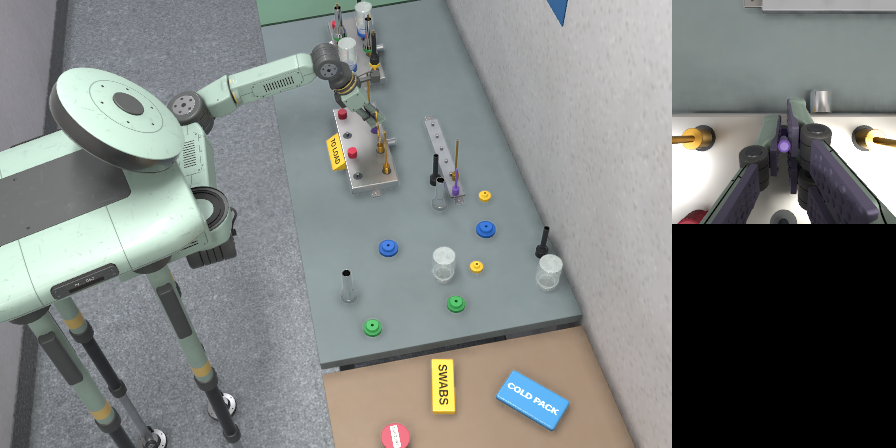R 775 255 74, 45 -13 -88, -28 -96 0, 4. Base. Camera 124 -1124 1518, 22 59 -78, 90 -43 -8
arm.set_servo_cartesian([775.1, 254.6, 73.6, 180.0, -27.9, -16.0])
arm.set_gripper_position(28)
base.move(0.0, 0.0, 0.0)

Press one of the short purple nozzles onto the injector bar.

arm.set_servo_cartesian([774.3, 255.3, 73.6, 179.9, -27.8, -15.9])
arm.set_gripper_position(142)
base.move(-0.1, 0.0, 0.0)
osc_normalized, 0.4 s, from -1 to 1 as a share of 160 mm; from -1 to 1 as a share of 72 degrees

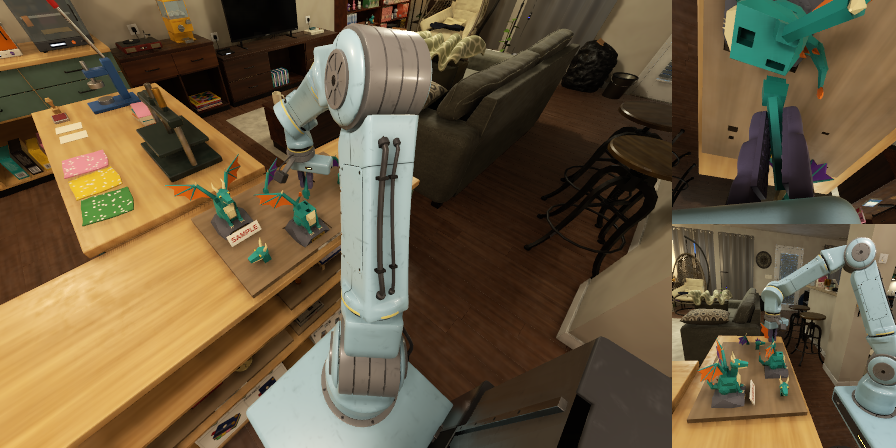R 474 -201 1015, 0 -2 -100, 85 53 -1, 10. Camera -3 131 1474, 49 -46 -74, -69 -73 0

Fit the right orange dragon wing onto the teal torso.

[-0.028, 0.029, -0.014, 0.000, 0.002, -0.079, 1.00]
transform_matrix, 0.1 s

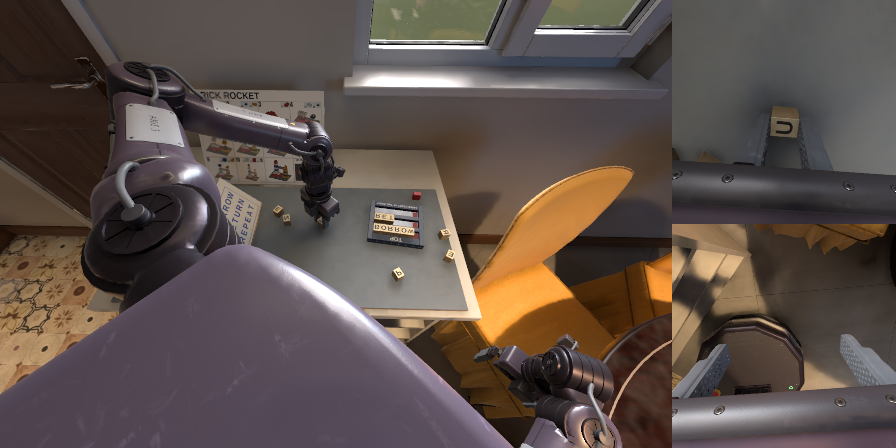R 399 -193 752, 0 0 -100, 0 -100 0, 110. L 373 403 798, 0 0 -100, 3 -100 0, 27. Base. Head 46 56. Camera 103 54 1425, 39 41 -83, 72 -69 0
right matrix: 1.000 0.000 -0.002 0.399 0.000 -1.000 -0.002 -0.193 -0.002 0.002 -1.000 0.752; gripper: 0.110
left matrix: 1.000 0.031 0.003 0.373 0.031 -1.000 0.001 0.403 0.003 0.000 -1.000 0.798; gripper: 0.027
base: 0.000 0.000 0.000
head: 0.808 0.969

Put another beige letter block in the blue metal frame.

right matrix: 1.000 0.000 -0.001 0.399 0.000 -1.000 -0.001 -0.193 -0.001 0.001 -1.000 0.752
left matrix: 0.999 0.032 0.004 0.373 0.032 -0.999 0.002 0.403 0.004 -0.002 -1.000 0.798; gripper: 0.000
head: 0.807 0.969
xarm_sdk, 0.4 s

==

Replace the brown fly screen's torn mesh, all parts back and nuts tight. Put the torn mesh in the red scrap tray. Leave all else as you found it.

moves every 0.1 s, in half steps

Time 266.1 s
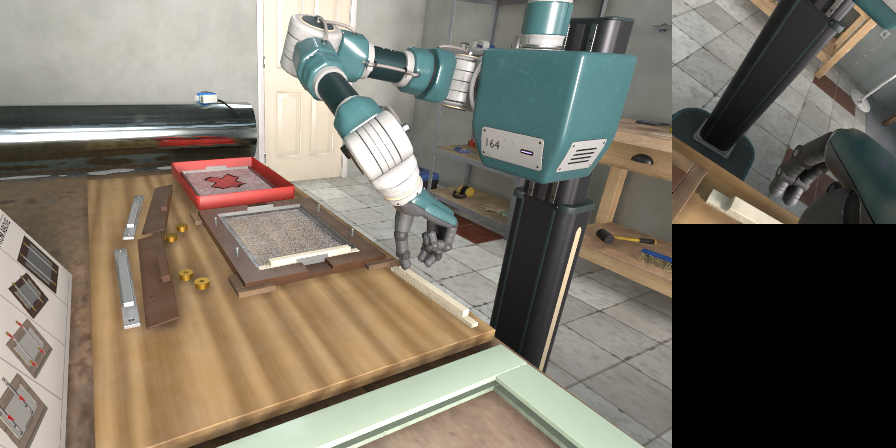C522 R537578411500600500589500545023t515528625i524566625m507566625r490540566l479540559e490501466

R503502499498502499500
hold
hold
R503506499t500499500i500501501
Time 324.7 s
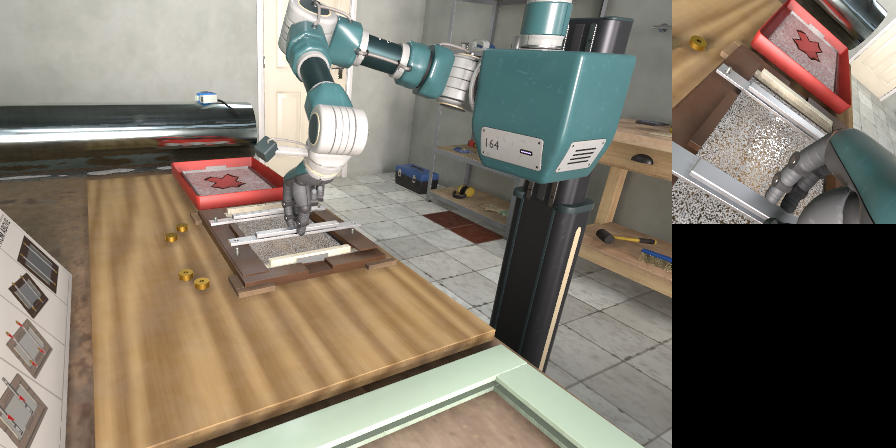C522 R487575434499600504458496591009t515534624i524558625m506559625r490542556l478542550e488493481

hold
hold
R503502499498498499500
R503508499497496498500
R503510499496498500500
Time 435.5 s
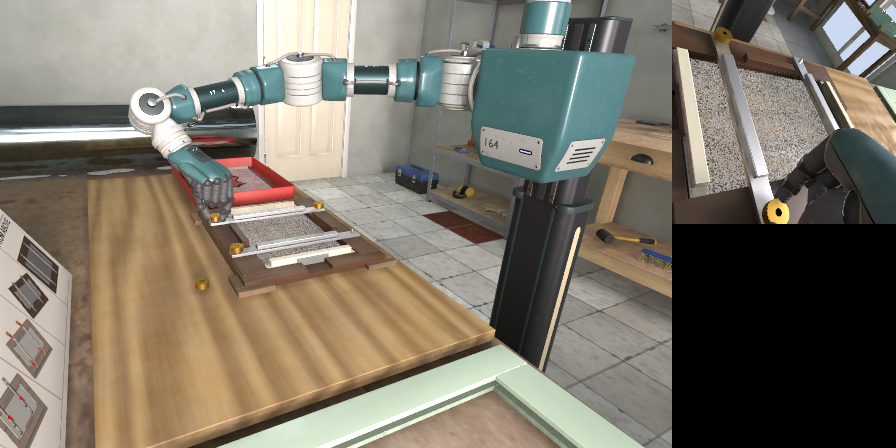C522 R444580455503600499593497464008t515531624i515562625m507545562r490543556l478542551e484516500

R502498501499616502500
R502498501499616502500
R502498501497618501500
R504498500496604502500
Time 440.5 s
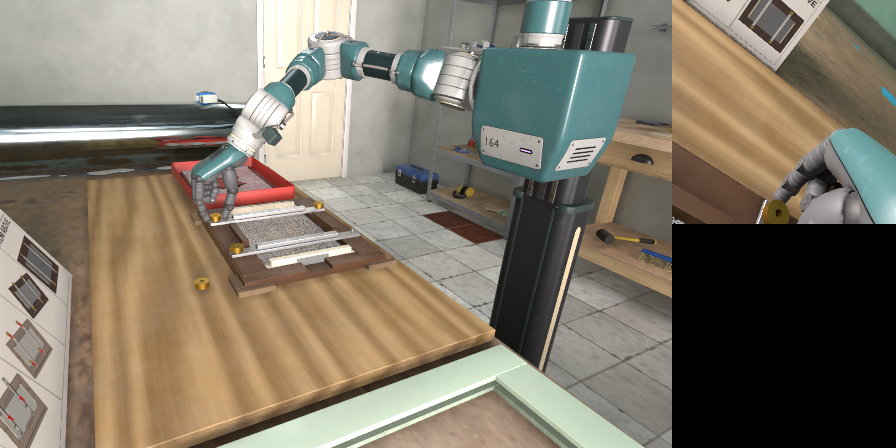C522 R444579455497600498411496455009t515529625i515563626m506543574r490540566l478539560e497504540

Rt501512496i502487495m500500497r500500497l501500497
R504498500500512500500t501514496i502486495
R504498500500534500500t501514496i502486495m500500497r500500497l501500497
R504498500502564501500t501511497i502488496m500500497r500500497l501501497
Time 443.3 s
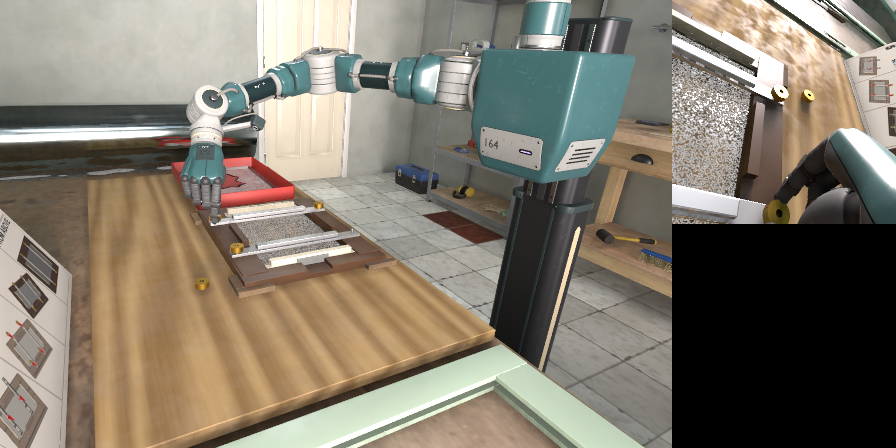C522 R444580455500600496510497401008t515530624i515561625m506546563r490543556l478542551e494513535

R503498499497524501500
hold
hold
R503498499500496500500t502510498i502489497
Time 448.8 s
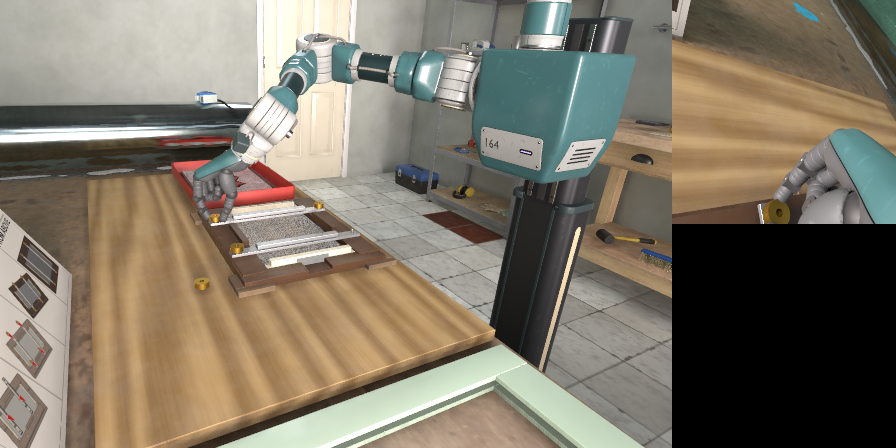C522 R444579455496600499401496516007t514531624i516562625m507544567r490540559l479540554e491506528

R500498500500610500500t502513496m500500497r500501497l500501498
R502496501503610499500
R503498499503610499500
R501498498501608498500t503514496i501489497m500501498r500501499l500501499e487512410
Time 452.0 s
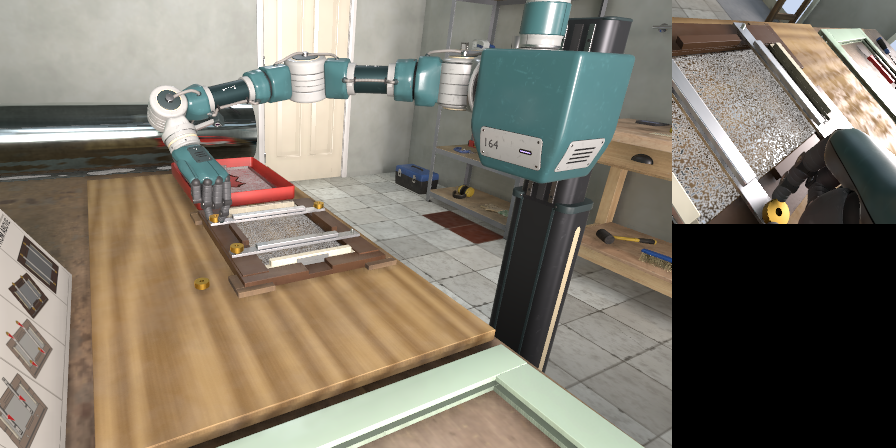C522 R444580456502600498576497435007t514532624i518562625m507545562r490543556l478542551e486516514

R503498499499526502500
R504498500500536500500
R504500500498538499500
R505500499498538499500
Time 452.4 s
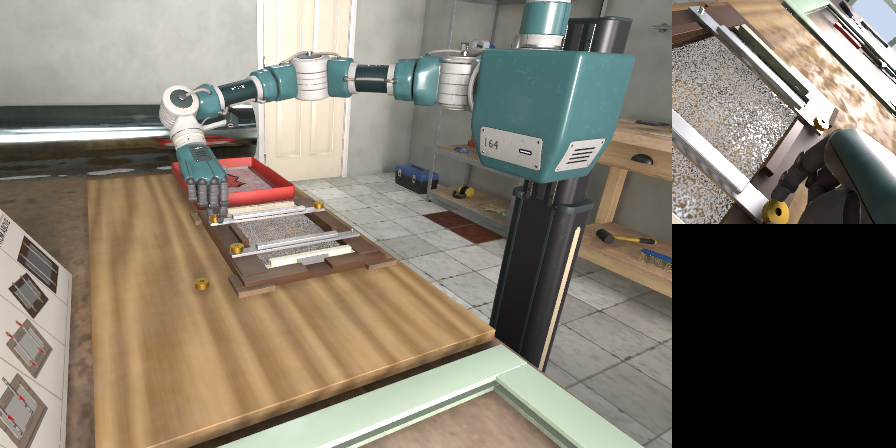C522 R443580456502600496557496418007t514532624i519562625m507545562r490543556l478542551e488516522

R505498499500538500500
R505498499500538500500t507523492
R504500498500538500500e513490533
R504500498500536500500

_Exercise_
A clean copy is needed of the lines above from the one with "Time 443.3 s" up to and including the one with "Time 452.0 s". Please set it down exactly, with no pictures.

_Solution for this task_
Time 443.3 s
C522 R444580455500600496510497401008t515530624i515561625m506546563r490543556l478542551e494513535

R503498499497524501500
hold
hold
R503498499500496500500t502510498i502489497
Time 448.8 s
C522 R444579455496600499401496516007t514531624i516562625m507544567r490540559l479540554e491506528

R500498500500610500500t502513496m500500497r500501497l500501498
R502496501503610499500
R503498499503610499500
R501498498501608498500t503514496i501489497m500501498r500501499l500501499e487512410
Time 452.0 s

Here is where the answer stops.